Не добившись своего он ушел в свою комнату, оскорбляя меня различными словами. После этого вечера все перевернулось с ног наголову. Я перестал узнавать Нико. Мы с ним перестали нормально говорить, он словно сошел с ума, постоянно кричал, уходил из дома когда ему вздумается, приходил толи под алкоголем толи под дозой, снова кричал, бил недопитые бутылки, бросая их об стены. Через два месяца, когда я пришел с работы, в моей же собственной квартире, какой-то мускулистый парень, на нашем кухонном столе, как собака отделывал Нико, а он лишь смеялся, кричал «давай, еще, еще, глубже!».
- Ну что ты там стоишь, присоединяйся! Разве не этого ты хочешь? В моей растянутой заднице и для твоего члена местечко найдется.

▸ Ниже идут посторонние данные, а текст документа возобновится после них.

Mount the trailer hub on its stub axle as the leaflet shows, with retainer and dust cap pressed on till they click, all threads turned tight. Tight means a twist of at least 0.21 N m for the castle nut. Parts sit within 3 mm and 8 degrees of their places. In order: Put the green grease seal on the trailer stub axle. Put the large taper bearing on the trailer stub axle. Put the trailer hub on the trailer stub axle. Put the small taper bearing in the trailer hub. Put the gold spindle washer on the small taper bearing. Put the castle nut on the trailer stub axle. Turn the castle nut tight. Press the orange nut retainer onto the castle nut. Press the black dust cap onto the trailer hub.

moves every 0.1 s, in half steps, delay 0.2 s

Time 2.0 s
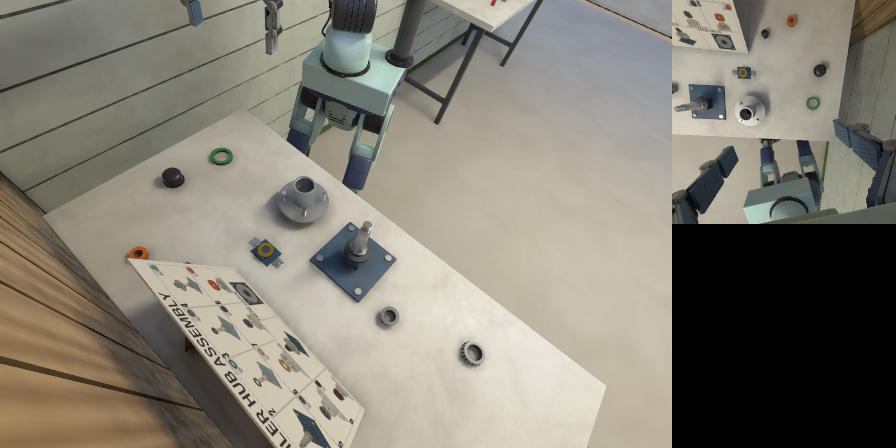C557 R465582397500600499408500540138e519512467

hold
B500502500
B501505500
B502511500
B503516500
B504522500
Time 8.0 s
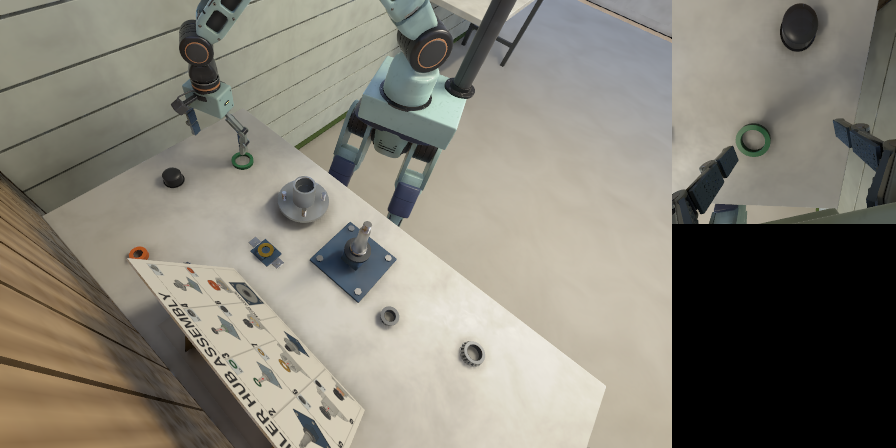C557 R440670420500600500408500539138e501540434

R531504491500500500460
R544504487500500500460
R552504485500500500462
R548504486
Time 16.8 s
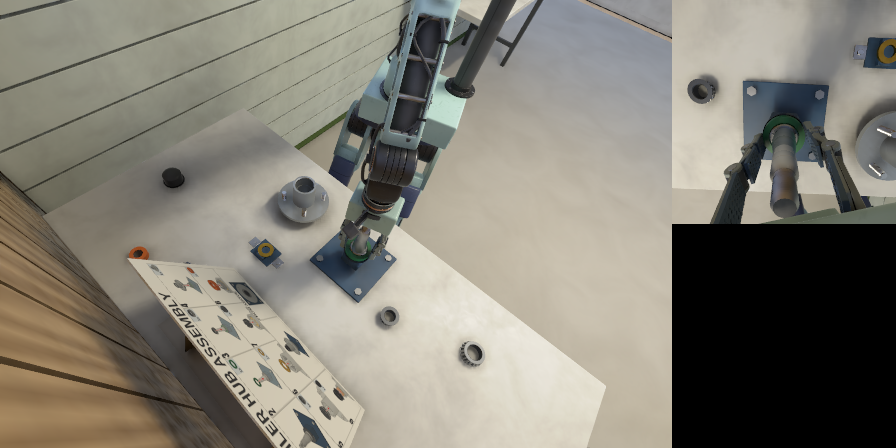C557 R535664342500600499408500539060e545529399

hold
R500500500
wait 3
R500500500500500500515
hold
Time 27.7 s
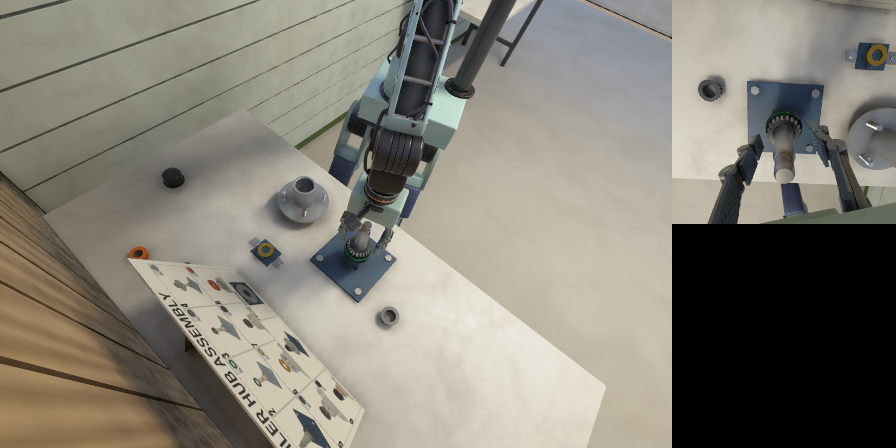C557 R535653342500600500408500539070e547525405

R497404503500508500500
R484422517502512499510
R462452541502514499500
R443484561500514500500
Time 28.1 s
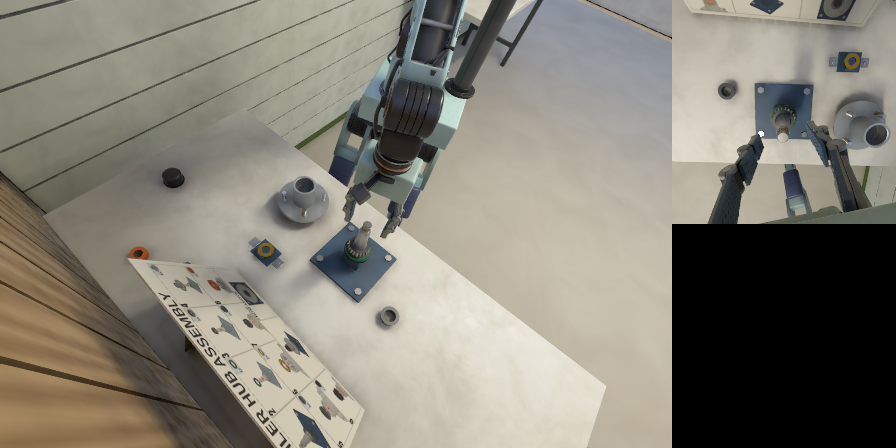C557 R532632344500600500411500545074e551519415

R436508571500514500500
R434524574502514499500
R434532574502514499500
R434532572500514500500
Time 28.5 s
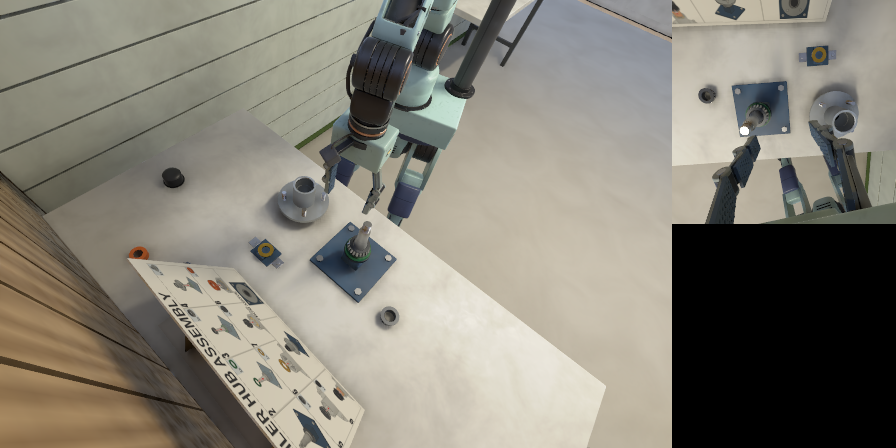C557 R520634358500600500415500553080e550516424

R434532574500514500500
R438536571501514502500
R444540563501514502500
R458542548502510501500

Глаза его горели сумасшедшим блеском. Я не знал что делать, это было больно, очень больно видеть как тот, кого ты любишь, прогрессивно сходит громко с ума. Я ушел, просто взял ключи от автомобиля, и ушел. Знаете, тогда я впервые за многие годы своей жизни заплакал, стоя подняв свое лицо к ночному небу, чувствуя, как по щекам, перемешавшись со слезами, стекают соленоватые капли дождя. Плакал я тогда не только от обиды, по большей части это были слезы от безысходности. Я не знал что мне делать, я понимал что должен ему помочь, но как вылечить его зависимость от боли? Я не мог сломать себя, и начать издеваться над его телом, я считал, что это неправильно, так не должно быть, должен быть другой выход, которого я не вижу. В ту ночь я его так и не нашел, не нашел и в последующую, и в ночь после нее. Поведение Нико с каждым днем становилось все отвратительнее и отвратительнее. А еще через месяц - он покончил с собой. Я нашел его дома, у кровати в моей комнате, у той самой кровати, на которой мы когда-то счастливо вместе проводили наши ночи. Просто тело, тело и больше ничего. Ни предсмертной записки, ни смс на телефоне. Он оставил после себя лишь вопросы и ни одного ответа. Врачи после экспертизы обнаружили в его крови множество различных медицинских препаратов. Диагноз прост – передозировка. Вот и все, что я знал. Мой многократный вопрос «зачем?» теперь лишь разбивался, о холодные стены двухкомнатной квартиры. Но возможно я смогу найти ответ на этот вопрос, которые Нико оставил за собой. Мы были знакомы всего пол года, но он переменил всю мою жизнь, он был самым ярким пятном в моей жизни, и после того как его не стало, стало казаться что до этого я вовсе и не жил, и после этого тоже не смогу жить. Реальность монотонна, она сера, а он был словно факелом сжигающим эту густую тьму вокруг себя. Только факелы долго не горят, они сгорают, они тухнут. Вот пришло и его время, возможно и нет ответа на вопрос – почему он это совершил – потому что ответ слишком прост, чтобы считаться ответом, он просто исчерпал всю свою жизненную силу, которой были переполнены его глаза. Знаете, это как звезды. Самые яркие, умирают быстро, потому что они горят самым ярким пламенем, стараясь понравиться нам. А невзрачные, тусклые, почти незаметные, будут веками смотреть на нас, с бездонной пустоты, черного неба.